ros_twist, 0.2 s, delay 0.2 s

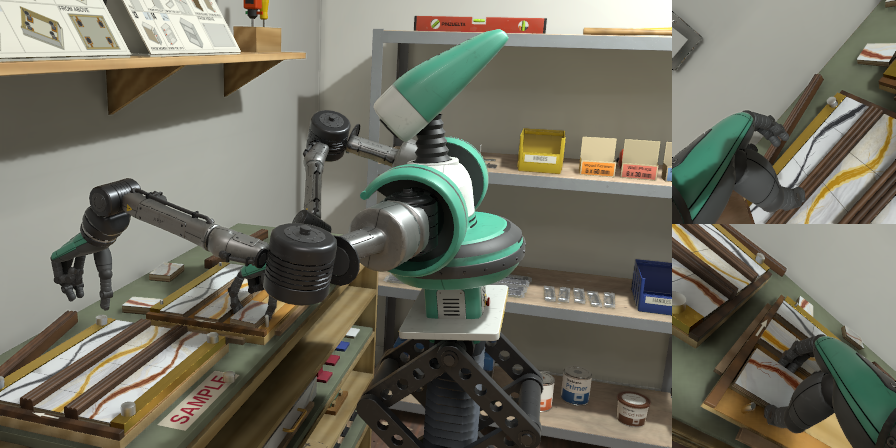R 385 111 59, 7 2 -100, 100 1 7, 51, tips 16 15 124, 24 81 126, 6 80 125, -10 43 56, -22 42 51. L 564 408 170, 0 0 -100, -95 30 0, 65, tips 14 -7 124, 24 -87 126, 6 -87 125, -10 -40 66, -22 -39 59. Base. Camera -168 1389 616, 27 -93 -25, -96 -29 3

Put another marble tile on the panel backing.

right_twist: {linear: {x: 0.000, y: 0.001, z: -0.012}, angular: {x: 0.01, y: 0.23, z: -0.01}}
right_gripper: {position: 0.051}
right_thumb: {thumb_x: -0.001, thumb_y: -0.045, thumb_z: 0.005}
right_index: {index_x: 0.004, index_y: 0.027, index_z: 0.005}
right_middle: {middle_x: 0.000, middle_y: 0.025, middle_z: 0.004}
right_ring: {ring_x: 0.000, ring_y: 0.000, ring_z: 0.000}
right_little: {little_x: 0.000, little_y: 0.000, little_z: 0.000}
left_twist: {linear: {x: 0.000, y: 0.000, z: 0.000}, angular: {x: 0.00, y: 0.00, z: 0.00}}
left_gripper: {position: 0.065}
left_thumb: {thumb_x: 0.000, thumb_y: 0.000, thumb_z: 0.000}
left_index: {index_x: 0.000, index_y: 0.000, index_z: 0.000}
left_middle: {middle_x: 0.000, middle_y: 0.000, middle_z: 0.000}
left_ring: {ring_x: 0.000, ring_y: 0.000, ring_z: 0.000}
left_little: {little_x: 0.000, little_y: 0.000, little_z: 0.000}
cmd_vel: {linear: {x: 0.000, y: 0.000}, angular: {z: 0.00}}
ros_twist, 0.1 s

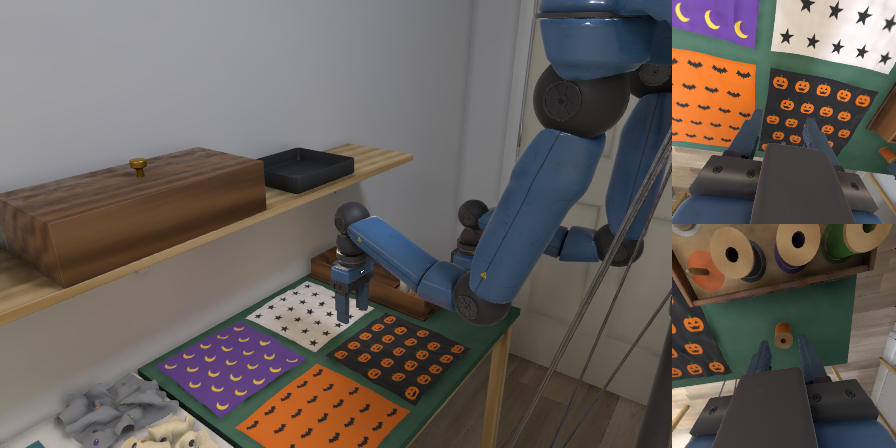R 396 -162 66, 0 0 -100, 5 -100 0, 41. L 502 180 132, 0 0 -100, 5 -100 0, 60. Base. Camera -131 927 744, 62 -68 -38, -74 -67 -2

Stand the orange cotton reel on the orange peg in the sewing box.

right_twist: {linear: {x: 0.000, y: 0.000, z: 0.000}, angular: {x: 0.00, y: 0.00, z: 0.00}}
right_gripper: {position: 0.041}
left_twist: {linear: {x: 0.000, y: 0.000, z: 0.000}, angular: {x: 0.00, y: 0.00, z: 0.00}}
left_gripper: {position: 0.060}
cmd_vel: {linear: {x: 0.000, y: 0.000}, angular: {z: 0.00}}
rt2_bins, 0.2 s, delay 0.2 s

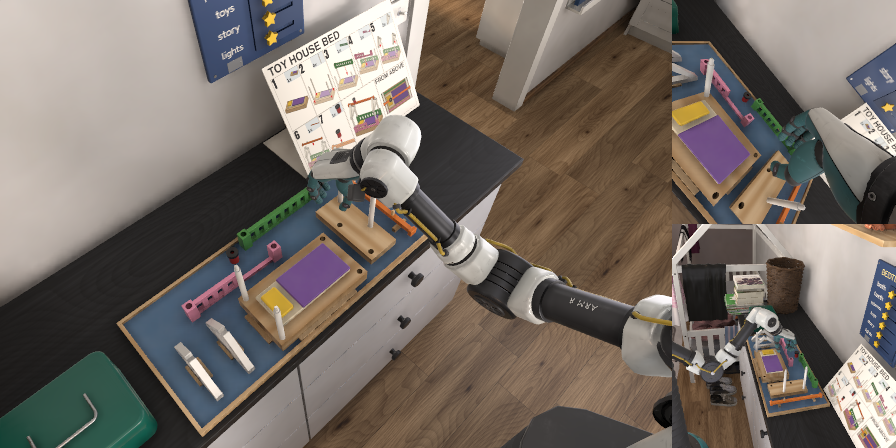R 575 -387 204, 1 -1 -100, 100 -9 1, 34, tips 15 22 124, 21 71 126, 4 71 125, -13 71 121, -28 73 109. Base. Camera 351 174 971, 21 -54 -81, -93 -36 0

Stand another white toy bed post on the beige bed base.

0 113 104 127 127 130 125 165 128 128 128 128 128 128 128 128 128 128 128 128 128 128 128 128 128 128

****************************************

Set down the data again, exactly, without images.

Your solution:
ros_twist, 0.2 s, delay 0.2 s

R 385 111 59, 7 2 -100, 100 1 7, 51, tips 16 15 124, 24 81 126, 6 80 125, -10 43 56, -22 42 51. L 564 408 170, 0 0 -100, -95 30 0, 65, tips 14 -7 124, 24 -87 126, 6 -87 125, -10 -40 66, -22 -39 59. Base. Camera -168 1389 616, 27 -93 -25, -96 -29 3

Put another marble tile on the panel backing.

right_twist: {linear: {x: 0.000, y: 0.001, z: -0.012}, angular: {x: 0.01, y: 0.23, z: -0.01}}
right_gripper: {position: 0.051}
right_thumb: {thumb_x: -0.001, thumb_y: -0.045, thumb_z: 0.005}
right_index: {index_x: 0.004, index_y: 0.027, index_z: 0.005}
right_middle: {middle_x: 0.000, middle_y: 0.025, middle_z: 0.004}
right_ring: {ring_x: 0.000, ring_y: 0.000, ring_z: 0.000}
right_little: {little_x: 0.000, little_y: 0.000, little_z: 0.000}
left_twist: {linear: {x: 0.000, y: 0.000, z: 0.000}, angular: {x: 0.00, y: 0.00, z: 0.00}}
left_gripper: {position: 0.065}
left_thumb: {thumb_x: 0.000, thumb_y: 0.000, thumb_z: 0.000}
left_index: {index_x: 0.000, index_y: 0.000, index_z: 0.000}
left_middle: {middle_x: 0.000, middle_y: 0.000, middle_z: 0.000}
left_ring: {ring_x: 0.000, ring_y: 0.000, ring_z: 0.000}
left_little: {little_x: 0.000, little_y: 0.000, little_z: 0.000}
cmd_vel: {linear: {x: 0.000, y: 0.000}, angular: {z: 0.00}}
ros_twist, 0.1 s

R 396 -162 66, 0 0 -100, 5 -100 0, 41. L 502 180 132, 0 0 -100, 5 -100 0, 60. Base. Camera -131 927 744, 62 -68 -38, -74 -67 -2

Stand the orange cotton reel on the orange peg in the sewing box.

right_twist: {linear: {x: 0.000, y: 0.000, z: 0.000}, angular: {x: 0.00, y: 0.00, z: 0.00}}
right_gripper: {position: 0.041}
left_twist: {linear: {x: 0.000, y: 0.000, z: 0.000}, angular: {x: 0.00, y: 0.00, z: 0.00}}
left_gripper: {position: 0.060}
cmd_vel: {linear: {x: 0.000, y: 0.000}, angular: {z: 0.00}}
rt2_bins, 0.2 s, delay 0.2 s

R 575 -387 204, 1 -1 -100, 100 -9 1, 34, tips 15 22 124, 21 71 126, 4 71 125, -13 71 121, -28 73 109. Base. Camera 351 174 971, 21 -54 -81, -93 -36 0

Stand another white toy bed post on the beige bed base.

0 113 104 127 127 130 125 165 128 128 128 128 128 128 128 128 128 128 128 128 128 128 128 128 128 128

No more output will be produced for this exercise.